Speaking of gastroesophageal reflux, We mention one of them Digestive disorders Very common in the world. When does it happen? when Acid reflux of Stomach Return often esophagus, It connects the mouth Stomach This regression, sustained over time, can irritation The lining of this muscular tube causes the above disease.
Most patients can control this pathology with lifestyle changes and, if necessary, medications prescribed by a specialist. In turn, others may need one Surgery to relieve symptoms, but this is rare.
From the renowned British Health Centre Mayo Clinic Delving into this pathology, he warned that it is not just a feeling of acidity. “Gastroesophageal reflux disease occurs when acid and chemicals damage the lining of the esophagus. “Some people with this condition may feel a lump in the throat, have difficulty swallowing, chest pain, cough, or worsening asthma symptoms,” James East, one of the company’s gastroenterologists, said in a statement.
Second, East added: “Complications of reflux disease include esophagitis and inflammation of the lower esophagus. If this continues, the person may develop scarring and narrowing or narrowing of the esophagus. If this continues and heals, the lining of the esophagus can become acid-resistant, known as Barrett’s esophagus.” Known, this is the most common complication of reflux disease.”
Barrett’s esophagus, also known as East, is a condition in which the lining of the esophagus is damaged by reflux of gastric acid. This causes the lining to thicken and become red. Over time, the valve between the esophagus and stomach can begin to malfunction, allowing acid and chemicals to damage the lining of this muscular tube. “In some people, this condition can cause changes in the cells in the lower part of the esophagus, causing Barrett’s esophagus,” they said from the Mayo Clinic.

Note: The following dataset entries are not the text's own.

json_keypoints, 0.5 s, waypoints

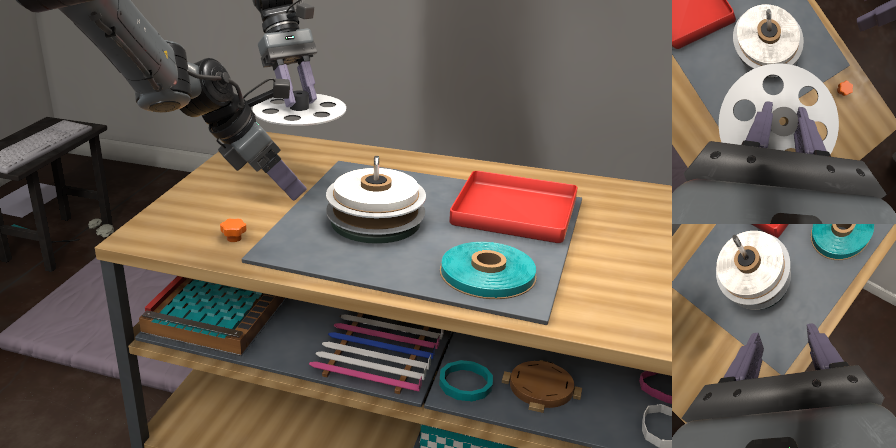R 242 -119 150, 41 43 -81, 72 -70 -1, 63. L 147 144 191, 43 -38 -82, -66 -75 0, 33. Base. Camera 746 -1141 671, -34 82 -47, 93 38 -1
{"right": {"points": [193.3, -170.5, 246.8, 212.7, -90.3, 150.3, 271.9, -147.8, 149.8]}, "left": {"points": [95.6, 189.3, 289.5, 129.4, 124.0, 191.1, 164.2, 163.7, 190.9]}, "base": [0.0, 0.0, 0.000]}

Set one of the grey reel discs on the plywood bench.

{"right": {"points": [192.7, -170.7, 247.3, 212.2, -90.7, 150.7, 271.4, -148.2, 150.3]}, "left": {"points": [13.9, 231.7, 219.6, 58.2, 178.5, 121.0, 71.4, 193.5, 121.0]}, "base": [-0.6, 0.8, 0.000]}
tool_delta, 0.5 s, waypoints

Although heartburn is one of the symptoms, many people with Barrett’s esophagus have no symptoms. As they present in their report, those who present the greatest risk of suffering from this pathology are white men over the age of 50; People with a family history of Barrett’s esophagus or esophageal cancer; Smokers; People with excess abdominal fat; and sufferers of reflux symptoms for more than five years.
“If a person has these three risk factors, they should have a screening endoscopy to rule out Barrett’s esophagus,” East added. Testing for this condition involves inserting a thin tube with a camera called an endoscope down the throat to look for signs of changes in the tissue of the esophagus. Then, a biopsy of the removed tissue is usually performed to confirm the diagnosis. It is important to clarify that a positive result in these tests does not mean that the risk is developing Cancer Esophagus.

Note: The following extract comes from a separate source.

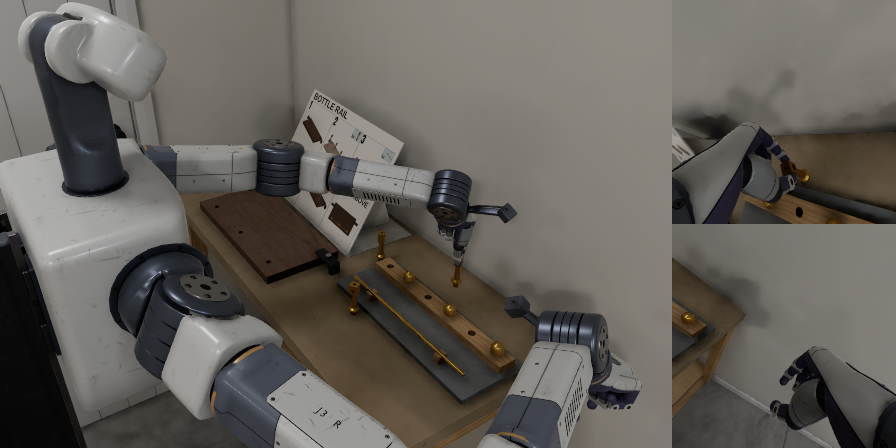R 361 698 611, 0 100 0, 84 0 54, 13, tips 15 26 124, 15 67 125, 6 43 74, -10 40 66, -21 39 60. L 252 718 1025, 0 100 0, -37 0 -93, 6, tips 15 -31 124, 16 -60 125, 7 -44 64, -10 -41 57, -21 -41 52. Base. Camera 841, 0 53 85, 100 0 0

“Even though the risk of cancer is low, it’s important for people with Barrett’s esophagus to have regular checkups to check for precancerous cells,” East said. He added: “Barrett’s esophagus affects 10% to 15% of people with reflux disease: 1 in 200 patients with Barrett’s esophagus will develop adenocarcinoma (cancer) of the esophagus each year.”

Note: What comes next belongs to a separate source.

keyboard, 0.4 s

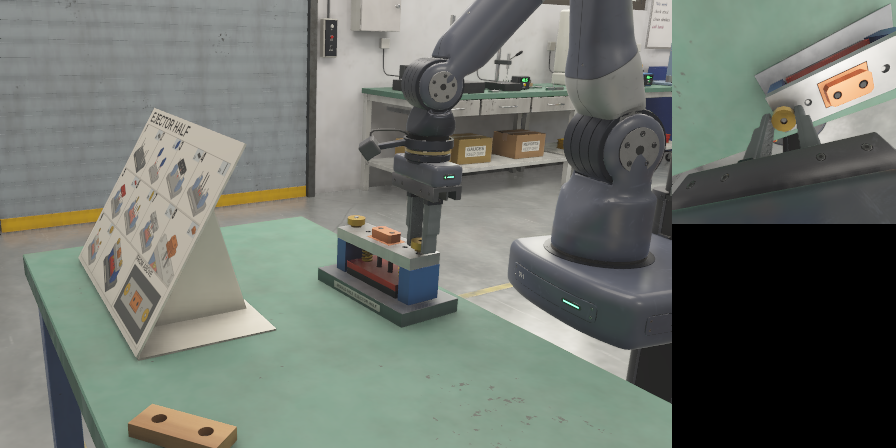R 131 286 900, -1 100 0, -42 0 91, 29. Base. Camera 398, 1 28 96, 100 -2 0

As explained by a gastroenterologist, “The stomach is designed to deal with high acidity. However, the esophagus is not designed to handle acid. So when the acid comes back up, that acid reflux damages the cells and replaces the cells that are more resistant to the acid that causes Barrett’s esophagus.”
Finally, the expert noted, “There are new treatments and medications for reflux disease, such as proton pump inhibitors.” In principle, stimulants such as coffee, alcohol and smoking should be avoided. And if someone has severe or frequent reflux disease, they should see a doctor.